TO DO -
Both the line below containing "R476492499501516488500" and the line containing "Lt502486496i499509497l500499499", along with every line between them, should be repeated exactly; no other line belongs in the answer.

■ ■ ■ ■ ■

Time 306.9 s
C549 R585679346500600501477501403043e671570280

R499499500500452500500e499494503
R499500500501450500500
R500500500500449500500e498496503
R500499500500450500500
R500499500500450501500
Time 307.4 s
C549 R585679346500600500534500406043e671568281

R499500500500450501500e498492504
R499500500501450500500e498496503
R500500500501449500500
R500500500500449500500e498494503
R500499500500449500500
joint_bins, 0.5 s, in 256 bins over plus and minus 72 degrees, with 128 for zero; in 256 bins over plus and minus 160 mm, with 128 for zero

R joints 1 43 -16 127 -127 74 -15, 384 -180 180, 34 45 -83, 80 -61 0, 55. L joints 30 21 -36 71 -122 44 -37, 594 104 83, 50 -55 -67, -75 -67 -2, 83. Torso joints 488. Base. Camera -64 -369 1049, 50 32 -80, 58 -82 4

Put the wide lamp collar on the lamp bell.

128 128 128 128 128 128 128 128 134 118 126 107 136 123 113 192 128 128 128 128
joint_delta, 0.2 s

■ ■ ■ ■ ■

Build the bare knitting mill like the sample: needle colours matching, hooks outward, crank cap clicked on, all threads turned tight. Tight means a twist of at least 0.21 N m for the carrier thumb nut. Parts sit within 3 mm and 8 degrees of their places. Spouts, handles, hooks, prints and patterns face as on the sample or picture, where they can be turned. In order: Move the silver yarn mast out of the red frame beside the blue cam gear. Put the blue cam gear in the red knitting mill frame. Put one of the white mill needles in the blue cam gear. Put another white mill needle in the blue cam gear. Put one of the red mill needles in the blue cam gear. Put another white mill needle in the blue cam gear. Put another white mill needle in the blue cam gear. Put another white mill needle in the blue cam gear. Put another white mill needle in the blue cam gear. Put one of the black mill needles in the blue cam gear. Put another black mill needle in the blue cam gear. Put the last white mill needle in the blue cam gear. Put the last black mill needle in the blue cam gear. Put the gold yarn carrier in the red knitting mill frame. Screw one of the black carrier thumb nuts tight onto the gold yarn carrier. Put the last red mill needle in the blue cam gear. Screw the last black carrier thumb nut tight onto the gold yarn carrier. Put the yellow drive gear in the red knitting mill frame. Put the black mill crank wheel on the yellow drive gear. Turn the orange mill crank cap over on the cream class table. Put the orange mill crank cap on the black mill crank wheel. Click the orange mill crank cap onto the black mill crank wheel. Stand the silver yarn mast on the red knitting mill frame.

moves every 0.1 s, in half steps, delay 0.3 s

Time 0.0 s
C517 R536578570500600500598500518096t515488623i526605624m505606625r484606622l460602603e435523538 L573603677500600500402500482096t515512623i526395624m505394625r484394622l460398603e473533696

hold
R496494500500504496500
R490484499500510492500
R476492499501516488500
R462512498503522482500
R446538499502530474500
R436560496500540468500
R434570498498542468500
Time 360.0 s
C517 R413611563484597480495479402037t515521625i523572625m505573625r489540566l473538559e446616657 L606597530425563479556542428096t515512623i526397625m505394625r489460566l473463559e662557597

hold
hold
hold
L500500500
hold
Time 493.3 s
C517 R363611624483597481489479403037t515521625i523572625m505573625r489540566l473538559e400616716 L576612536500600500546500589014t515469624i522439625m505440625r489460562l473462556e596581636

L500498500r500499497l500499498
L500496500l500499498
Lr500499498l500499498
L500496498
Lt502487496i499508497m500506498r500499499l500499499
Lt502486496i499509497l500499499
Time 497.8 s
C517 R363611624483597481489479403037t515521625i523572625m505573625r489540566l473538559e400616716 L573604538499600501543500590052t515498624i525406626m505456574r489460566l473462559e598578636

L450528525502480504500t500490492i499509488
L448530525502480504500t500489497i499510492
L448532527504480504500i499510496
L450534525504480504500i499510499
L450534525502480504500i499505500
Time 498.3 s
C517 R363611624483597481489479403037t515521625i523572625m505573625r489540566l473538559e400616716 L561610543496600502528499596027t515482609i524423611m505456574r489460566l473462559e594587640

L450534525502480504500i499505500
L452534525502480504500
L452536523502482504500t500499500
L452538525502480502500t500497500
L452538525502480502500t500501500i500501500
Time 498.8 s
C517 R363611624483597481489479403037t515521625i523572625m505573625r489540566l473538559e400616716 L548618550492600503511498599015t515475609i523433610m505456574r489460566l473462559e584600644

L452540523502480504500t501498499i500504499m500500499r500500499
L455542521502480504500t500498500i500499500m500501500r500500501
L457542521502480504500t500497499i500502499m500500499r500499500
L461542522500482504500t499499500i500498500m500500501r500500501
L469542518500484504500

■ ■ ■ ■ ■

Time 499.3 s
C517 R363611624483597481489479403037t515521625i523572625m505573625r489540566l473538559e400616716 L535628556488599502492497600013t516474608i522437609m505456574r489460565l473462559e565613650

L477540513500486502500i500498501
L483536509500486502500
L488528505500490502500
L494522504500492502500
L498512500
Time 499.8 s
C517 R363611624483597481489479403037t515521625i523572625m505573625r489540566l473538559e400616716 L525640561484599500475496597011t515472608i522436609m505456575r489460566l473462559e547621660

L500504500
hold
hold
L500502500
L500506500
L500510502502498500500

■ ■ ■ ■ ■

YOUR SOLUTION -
R476492499501516488500
R462512498503522482500
R446538499502530474500
R436560496500540468500
R434570498498542468500
Time 360.0 s
C517 R413611563484597480495479402037t515521625i523572625m505573625r489540566l473538559e446616657 L606597530425563479556542428096t515512623i526397625m505394625r489460566l473463559e662557597

hold
hold
hold
L500500500
hold
Time 493.3 s
C517 R363611624483597481489479403037t515521625i523572625m505573625r489540566l473538559e400616716 L576612536500600500546500589014t515469624i522439625m505440625r489460562l473462556e596581636

L500498500r500499497l500499498
L500496500l500499498
Lr500499498l500499498
L500496498
Lt502487496i499508497m500506498r500499499l500499499
Lt502486496i499509497l500499499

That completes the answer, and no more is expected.